Caribe Coffee Co. import 100% Arabica and Specialty coffee Beans.
As you take your first mouthful you should expect a unique subtle of different notes on the tip of your tongue which becomes smooth and full as it settle towards the back-taste buds.
The flavour remains on your tongue for longer than a basic coffee.
We want you to enjoy this coffee the way you would appreciate a good glass of wine.
SHG (Strictly High Grown) specifies that the coffee was grown at an altitude around 1500 meters and higher. Coffee grown at a higher altitude and lower temperature produce a slower maturing fruit and denser beans; which creates a more desirable specialty cup and generally ,ore expensive, than coffees grown at lower elevations; this classification is higher than HG.
Notes: Orange, Peach, Fruity and Sweet Fragances
Altitudes: 1,100 - 2,200 m.a.s.l.
Location: La Paz, Comayagua & Intibucá.
Common Varieties: Bourbon, Red & Yellow Catuaí, Caturra, Pacas, Lempira, Paraneima, IHCAFÉ 90, Pacamara, Geisha.
Profile: Fruity & sweet fragances, alive and bright acidity, orange and peach flavors, velvety body.
Geography & Wildlife
This Coffee Region covers almost the entire department of La Paz, the north-east of the Intibucá department & the north-west of the Comayagua department. Through all of these departments lie the mountain range of Montecillos, and it is expanded north-west to south-east for about 131 km.
The region has a tropical climate with two marked seasons: A dry season that begins in January and ends in April; being February the driest month, and a cold rainy season that starts in May and ends in October. Two types of ecosystems are clearly defined; Cloudy Forests and Pine Forests, distributed throughout most of its extensión, mixed in some areas with timber tres such as oaks, cedars and liquidambars.
Between 1838 and 1877, due to the closeness with the Republic of El Salvador, the local farmers saw themselves bound to export their Coffee via the Salvadoran port of La Union, where it was exported to Europe. This exchange allowed the entry of many foreigners, especially Germans, who contributed to the cultural blend and at the same time, improved growth of the region.

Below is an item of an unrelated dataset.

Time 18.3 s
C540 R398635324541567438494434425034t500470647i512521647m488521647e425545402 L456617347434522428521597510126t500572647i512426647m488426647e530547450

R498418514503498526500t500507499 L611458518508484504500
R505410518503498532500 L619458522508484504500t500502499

Almost the entire population within La Paz Region are coffee farmers by tradition that have spent their entire life in their small home towns and who characterized by being simple, humble and very hard-working people.
La Paz people claim to have Coffee in their blood; when they remember their childhood years, the first thing that comes to their memories is the image and aroma of a steaming cup of coffee. With nostalgia they evoke their first visits to the coffee farms during the cold days of December and the adventures lived there.
Then, during the year course they yearn for “the season” which is the popular name for the coffee bean harvesting and processing period in our country. The harvest days are characterized by the movement of people and the presence of vendors whom, with their products and trinkets fill every corner and markets of their little towns.